We should think of suicide the same way.This is the concept of “rational suicide”— a minority view in the mental health professions–that claims a psychiatrist/psychologist/social worker should “permit” or validate suicides they believe are “rational,” and only unequivocally oppose those they deem “irrational.” Talk about an abandonment of the anguished person by the one person who might be able to make the difference between life and death!
Alas, some in the suicide prevention community apparently want us to look upon suicide in a non-judgmental way:
Cerel thinks the culture around suicide in the U.S. is starting to shift. For example, the American Psychological Association no longer uses the word “commit” when referring to suicide. Instead, “died by suicide” is now used. “‘Committed’ really connotes that someone committed a crime or committed a sin,” Cerel says. “It’s very pejorative.”
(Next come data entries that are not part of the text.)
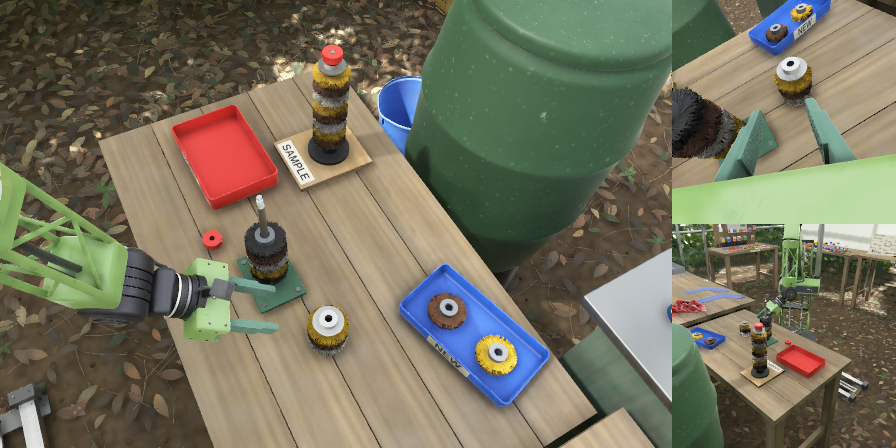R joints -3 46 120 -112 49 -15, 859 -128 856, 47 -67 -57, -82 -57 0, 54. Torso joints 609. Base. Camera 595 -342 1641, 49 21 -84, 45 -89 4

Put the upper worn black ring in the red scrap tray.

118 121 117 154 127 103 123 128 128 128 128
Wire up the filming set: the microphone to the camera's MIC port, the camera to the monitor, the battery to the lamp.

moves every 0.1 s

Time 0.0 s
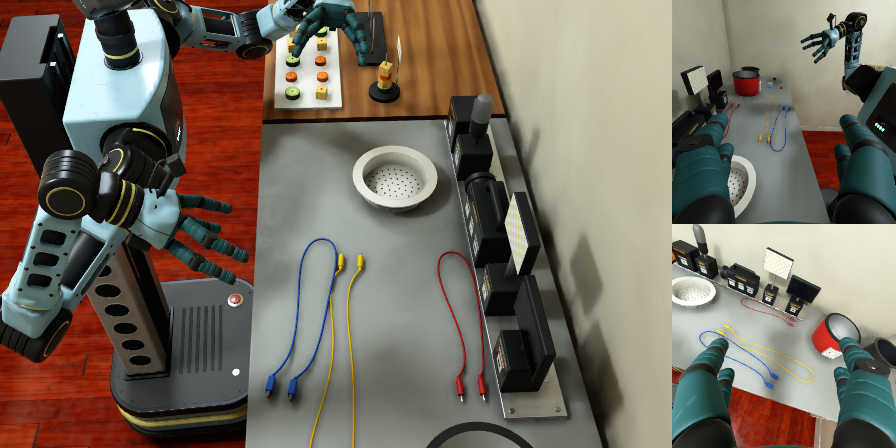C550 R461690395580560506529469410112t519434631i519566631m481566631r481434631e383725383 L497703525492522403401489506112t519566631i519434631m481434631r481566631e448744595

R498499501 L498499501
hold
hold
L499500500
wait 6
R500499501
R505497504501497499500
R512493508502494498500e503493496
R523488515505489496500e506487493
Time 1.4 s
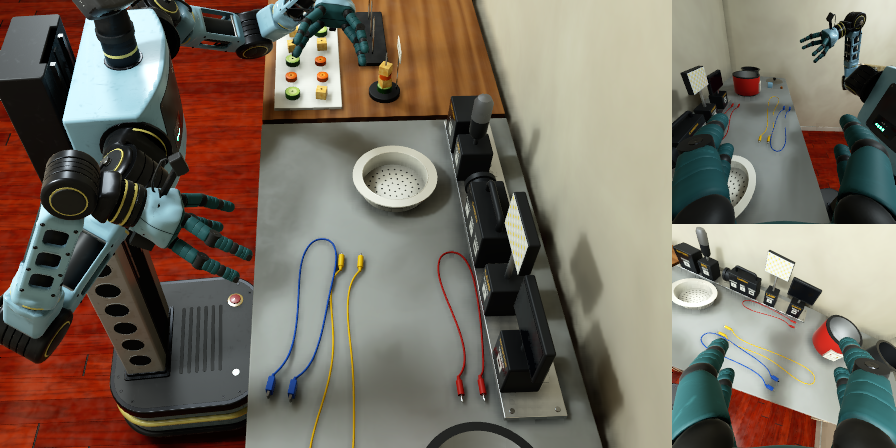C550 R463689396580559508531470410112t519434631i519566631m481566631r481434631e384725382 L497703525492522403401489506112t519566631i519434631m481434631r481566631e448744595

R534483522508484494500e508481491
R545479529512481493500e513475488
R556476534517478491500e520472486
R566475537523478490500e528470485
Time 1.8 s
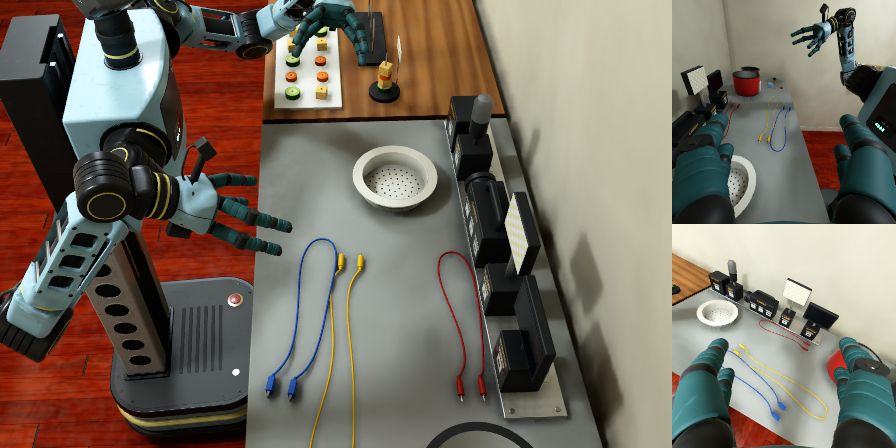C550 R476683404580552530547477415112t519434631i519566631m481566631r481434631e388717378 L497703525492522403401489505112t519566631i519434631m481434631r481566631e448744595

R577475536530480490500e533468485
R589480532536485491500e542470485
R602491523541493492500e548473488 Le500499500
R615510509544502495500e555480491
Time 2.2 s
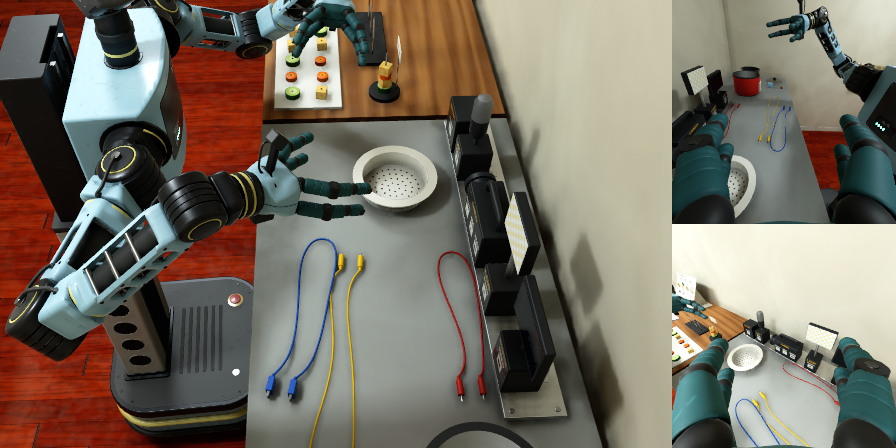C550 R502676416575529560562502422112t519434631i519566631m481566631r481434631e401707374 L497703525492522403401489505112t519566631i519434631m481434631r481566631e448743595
Of course, Fosco is all on board with the word engineering that will open the door to more suicides:
And that’s the thing. We shouldn’t look at those who die by suicide as bad, selfish or sinful. Of course, it’s devastating to lose someone you love, and it’s normal to be angry. But we need to try harder to put ourselves in their shoes. If every day is unbearable and death is the only way to relieve the pain, perhaps we shouldn’t think of suicide as a choice.
“I think more people are realizing that those who are suicidal aren’t making a choice to end their lives,” [Dr. Julie] Cerel [president of the American Association of Suicidology] says. “They’re trying to get out of completely intolerable circumstances.”“Bad, selfish, sinful,” what have you, isn’t the point behind disfavoring all suicides. Saving lives is the point!
Moreover, Cerel makes the exact argument that Compassion and Choices (formerly, the Hemlock Society) makes about why doctor-assisted suicide of the terminally ill should not be considered suicide, and instead be known by the gooey euphemism,“aid in dying.” The purpose is to normalize self-killing. If this deflection succeeds — and expands, as this article promotes — pretty soon we will do away with the accurate term “suicide” altogether so that no one feels negatively about a self-killing. It’s all just “choice,” don’t you know.
Not surprisingly, the American Association of Suicidology has opined that the terminally ill asking for assisted suicide should not receive suicide prevention. Cerel’s statement just furthers the organization’s betrayal of suicidal people.
Fosco gives lip service to suicide prevention. But that’s all it is. Approving some suicides — as she clearly does — is akin to telling a smoker to use filtered cigarettes instead of quitting, making self-harm more, rather than less, likely.
Fosco and Cerel are practitioners of the dark advocacy approach that I call “terminal nonjudgmentalism.” By promoting a neutral stance on self-destruction, the are pushing society in a pro-suicide — or at the very best, only anti-some suicides — direction.
Culture of death, Wesley? What culture of death?
1 comment:
Young woman in our parish, in her late 20s or 30's suffered fork lift accident to her foot and leg. She has been left in pain for several years, given crutches to help her walk. Crutches caused nerve damage to underarms. More pain.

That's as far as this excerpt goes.